Chaos followed the night of Davis's death. Al Palmer, a journalist for the Herald wrote that "the town was bristling with guns. Every available policeman had been called to duty and every mobster in town was on the march." The next day Bercovitch was arrested for Harry Davis’ death after he had told his story to McCormick.

==Crackdown on crime==
Following Bercovitch's arrest, a large number of subpoenas were issued in the underworld as a result of an increased demand from the public to hold an inquiry on police corruption. Davis’ death served as a wakeup call within society in that it exposed the reality and the scale of corruption and vice in Montreal. Public opinion and an increasingly involved press coerced the police to begin taking real action against vice within the city. The city's vice industry slowed down and became less flamboyant for a short period after Bercovitch's trial. Major barbotte games were moved to the edges of the city, where they’d be able to operate just outside city limits. However, no real change would occur within the city until 1950 with the Caron Inquiry.

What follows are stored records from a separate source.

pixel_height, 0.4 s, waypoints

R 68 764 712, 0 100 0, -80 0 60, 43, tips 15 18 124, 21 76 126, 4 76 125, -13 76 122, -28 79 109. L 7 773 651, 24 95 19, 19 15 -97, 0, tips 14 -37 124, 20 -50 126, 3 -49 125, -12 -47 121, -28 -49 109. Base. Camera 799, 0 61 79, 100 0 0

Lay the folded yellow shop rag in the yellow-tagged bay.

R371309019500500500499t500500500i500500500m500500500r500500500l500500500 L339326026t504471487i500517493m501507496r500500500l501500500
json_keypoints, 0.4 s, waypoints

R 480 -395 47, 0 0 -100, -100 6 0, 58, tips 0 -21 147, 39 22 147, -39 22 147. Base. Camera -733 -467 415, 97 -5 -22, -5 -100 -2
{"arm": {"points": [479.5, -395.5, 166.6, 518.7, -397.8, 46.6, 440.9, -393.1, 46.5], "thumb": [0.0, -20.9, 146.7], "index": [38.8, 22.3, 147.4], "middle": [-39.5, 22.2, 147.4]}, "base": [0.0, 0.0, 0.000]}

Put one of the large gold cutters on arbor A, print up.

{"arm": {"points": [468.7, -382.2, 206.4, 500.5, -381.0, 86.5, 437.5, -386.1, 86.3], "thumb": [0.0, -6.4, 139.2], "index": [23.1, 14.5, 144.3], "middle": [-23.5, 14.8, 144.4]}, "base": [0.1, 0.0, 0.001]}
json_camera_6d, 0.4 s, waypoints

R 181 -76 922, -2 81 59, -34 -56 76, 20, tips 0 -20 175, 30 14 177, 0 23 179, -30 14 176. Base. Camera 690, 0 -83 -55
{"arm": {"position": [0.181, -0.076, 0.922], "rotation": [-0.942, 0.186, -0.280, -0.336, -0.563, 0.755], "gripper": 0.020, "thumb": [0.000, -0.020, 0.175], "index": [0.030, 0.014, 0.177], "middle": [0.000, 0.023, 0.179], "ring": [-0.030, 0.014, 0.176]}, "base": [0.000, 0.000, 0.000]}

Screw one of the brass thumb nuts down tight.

==The Jewish Mafia in Montreal 1930s-1940s==
Like other ethnic groups within the city, notably the Italians and later on the Irish, Eastern European Jews were prominent members of Montreal's underworld. Prior to the takeover of Montreal's vice rackets by members of the Italian-American mafia in the early 1950s, many of the city's gambling and bookmaking operations were run by Jewish syndicates during the 1930s and 1940s. It was the Eastern European Jewish immigrants who arrived in the 1920s and 1930s, as well as their offspring, who were the city's major bookmakers, loan sharks, illegal gambling house operators and, to a lesser degree, drug dealers. Although Jews played a prominent role in the city's gambling and bookmaking institutions, it's important to keep in mind that gambling was by no means accepted throughout the Jewish Community.